What if the dependency is between teams that don't share a manager?

That's the most dangerous flavor. Each team optimizes for their own delivery targets, and the undocumented handshake rots because neither side owns the seam. The fix is a shared contract test—not a document, not a Slack thread—a failing test that one team's CI pipeline runs against the other's staging environment. Cross-team dependencies need a single source of truth that fails loudly when it breaks. I've seen this save a release that would have shipped with stale assumptions about authentication token lifespan. The catch is convincing both teams to maintain the test. Start with the team that suffers more when the dependency breaks. Usually that's the consumer side. Write the test yourself, offer to fix it when it fails, and let the provider team see the value before you ask them to co-own it. That works more often than escalation.

Recommendation: Start With What Hurts the Customer

Use the criteria to pick one option — then commit

The previous sections gave you three paths and a comparison grid. That's enough to decide. The mistake I see most often is paralysis: teams re-debate the options for another week because no option feels perfect. The catch is — perfection was never on the table. Undocumented dependencies are, by definition, messy. You're choosing which mess to own. If the dependency blocks a customer login flow for 400 users a day, option A (absorb it into a new service boundary) probably wins. If the dependency is a fragile batch file that runs once a month and nobody touches it, option B (leave it undocumented but flag it with a one-line monitor) costs you one afternoon and zero rework. The criteria table in section 3 gives you a decision rule: score each option against customer impact, maintenance cost, and execution speed. Pick the one that lands highest. Then stop deliberating.

Run a small experiment before committing

You don't need a full pilot. I have fixed these by spending two hours on Monday wiring up a single alert — just one — that fires when the undocumented call happens. The data from that alert told us the dependency ran three times per week, not daily as everyone assumed. That changed which option we chose. One experiment. Three data points. Different answer. The pitfall here is the urge to "do it properly" from day one. Resist that. Instead, instrument the dependency with a lightweight log, or manually trace one production incident end-to-end. See the actual frequency, the actual failure mode, the actual owner (if any). Most teams skip this: they pick an option based on folklore and then discover four weeks later that the dependency was already dying on a server nobody uses. A single afternoon of observation catches that.

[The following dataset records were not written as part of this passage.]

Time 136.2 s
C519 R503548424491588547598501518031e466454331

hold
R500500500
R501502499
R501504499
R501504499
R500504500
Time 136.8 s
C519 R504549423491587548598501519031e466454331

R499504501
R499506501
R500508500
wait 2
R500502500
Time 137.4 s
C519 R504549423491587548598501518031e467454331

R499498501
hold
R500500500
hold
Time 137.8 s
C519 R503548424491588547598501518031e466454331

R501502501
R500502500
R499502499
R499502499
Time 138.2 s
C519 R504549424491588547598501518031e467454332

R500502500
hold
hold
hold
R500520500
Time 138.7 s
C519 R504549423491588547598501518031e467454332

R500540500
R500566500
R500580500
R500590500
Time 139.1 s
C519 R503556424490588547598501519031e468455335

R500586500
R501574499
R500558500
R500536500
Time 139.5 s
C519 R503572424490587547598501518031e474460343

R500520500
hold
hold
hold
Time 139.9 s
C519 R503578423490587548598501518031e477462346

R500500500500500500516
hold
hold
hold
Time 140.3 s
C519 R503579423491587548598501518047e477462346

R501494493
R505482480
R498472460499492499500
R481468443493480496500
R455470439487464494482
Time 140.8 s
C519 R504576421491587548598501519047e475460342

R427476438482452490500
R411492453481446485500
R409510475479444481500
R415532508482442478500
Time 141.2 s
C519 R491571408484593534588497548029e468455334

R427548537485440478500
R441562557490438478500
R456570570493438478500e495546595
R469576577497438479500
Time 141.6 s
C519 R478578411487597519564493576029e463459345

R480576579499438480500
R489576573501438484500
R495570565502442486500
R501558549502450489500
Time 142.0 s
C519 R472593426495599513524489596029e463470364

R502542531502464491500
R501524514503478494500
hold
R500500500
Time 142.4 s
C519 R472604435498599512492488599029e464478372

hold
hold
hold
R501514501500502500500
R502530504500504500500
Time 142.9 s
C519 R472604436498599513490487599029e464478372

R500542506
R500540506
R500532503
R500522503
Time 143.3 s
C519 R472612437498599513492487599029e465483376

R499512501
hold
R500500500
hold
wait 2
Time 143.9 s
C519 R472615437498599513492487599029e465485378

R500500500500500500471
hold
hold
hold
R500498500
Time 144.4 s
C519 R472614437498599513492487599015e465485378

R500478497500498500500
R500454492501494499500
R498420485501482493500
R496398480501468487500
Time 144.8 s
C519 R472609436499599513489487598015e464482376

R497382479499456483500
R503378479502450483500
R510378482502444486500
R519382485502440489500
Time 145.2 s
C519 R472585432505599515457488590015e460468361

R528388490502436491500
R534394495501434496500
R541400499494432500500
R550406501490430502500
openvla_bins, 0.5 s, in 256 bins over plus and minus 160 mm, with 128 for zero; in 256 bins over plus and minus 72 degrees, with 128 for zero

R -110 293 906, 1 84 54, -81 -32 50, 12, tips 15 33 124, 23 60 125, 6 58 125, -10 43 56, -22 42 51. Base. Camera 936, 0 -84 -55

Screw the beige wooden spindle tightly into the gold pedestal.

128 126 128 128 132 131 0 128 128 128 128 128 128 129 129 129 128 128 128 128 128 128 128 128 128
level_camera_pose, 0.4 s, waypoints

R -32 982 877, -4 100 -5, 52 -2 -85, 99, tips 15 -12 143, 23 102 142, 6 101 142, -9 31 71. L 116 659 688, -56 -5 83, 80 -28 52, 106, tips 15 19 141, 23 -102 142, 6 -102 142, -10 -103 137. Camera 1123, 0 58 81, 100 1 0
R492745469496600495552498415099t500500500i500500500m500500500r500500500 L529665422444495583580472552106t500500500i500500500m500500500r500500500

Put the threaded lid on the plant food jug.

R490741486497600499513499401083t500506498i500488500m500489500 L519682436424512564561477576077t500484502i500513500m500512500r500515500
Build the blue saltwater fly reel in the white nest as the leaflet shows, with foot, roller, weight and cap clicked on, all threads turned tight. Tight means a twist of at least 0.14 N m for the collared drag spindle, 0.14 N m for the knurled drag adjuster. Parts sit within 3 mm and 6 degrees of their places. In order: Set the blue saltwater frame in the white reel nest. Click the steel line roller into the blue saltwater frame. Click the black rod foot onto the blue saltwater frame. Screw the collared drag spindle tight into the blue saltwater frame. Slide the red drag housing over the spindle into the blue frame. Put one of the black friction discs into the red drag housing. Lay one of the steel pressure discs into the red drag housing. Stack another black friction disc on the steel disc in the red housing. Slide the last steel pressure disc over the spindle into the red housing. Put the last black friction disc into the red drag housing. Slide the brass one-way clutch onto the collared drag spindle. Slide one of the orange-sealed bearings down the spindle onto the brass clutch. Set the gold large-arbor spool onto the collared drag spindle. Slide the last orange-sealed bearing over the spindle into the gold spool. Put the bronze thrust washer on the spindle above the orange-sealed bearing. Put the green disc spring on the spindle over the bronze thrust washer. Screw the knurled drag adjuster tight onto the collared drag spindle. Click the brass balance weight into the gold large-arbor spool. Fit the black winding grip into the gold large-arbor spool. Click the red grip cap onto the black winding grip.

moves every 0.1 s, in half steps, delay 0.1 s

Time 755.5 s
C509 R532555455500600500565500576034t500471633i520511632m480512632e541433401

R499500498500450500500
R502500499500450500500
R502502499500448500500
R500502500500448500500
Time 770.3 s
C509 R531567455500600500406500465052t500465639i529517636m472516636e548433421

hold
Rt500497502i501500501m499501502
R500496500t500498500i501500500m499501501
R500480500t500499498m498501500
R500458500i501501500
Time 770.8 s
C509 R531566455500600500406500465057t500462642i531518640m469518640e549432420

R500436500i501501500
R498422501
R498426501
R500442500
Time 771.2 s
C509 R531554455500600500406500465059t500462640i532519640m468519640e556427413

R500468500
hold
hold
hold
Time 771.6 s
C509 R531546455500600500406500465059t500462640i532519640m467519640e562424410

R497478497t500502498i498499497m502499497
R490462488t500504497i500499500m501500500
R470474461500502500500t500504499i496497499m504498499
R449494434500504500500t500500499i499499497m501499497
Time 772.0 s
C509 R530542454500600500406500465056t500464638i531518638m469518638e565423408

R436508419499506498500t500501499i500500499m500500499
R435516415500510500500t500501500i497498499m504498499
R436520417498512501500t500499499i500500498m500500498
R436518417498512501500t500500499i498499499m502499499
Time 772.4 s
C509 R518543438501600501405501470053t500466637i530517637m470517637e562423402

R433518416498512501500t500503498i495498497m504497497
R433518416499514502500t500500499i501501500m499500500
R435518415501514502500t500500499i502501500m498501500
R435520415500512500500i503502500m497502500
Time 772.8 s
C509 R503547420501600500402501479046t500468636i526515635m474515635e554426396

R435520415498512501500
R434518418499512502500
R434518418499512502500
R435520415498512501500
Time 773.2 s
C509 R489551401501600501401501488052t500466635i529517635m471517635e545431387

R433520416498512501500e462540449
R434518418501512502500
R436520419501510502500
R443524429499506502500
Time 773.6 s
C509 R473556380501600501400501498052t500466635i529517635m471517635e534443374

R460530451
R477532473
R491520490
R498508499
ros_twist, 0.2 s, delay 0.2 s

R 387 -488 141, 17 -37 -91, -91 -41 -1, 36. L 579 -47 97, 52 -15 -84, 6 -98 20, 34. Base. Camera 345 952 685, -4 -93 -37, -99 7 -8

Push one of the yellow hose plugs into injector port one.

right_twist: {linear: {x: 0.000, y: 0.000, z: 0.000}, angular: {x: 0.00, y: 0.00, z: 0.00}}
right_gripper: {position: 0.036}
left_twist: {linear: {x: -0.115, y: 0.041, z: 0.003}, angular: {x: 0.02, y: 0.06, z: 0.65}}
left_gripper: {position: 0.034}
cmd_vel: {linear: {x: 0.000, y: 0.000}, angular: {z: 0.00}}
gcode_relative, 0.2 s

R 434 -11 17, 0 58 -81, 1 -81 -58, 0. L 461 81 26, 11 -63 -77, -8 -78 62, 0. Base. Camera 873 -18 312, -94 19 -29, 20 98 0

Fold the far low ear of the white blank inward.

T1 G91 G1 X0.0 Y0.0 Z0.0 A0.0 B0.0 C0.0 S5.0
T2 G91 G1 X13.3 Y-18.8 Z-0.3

Document only what you will maintain

'Documentation that nobody reads is worse than no documentation — it creates a false sense of safety.'

— engineer who spent three months cleaning up a wiki nobody touched

That sounds obvious. But I have walked into shops where the dependency was logged in a Notion page, a Confluence space, a Jira ticket, and a Slack pinned message — all of them slightly wrong. The fix: pick one location, write exactly three things (what calls it, what it needs, what breaks if it fails), and set a calendar reminder to re-check it in 90 days. If you can't stomach that reminder, you don't need the documentation. Wrong order: writing the doc first, then planning the maintenance. The correct order is the reverse. First, decide how you will keep the doc alive — periodic trace, on-call handoff review, or automated integration test — and only then write it. The odd part is, most teams skip this step because it sounds administrative, not technical. It's technical. It's the part that prevents you from rediscovering the same undocumented dependency six months from now with a different name.

What usually breaks first is the customer experience. So start there. Pick an option, run a quick experiment, document only what you can defend. That's not a perfect plan. It's a workable one. And in a system where a hidden dependency just surfaced, workable beats perfect every time.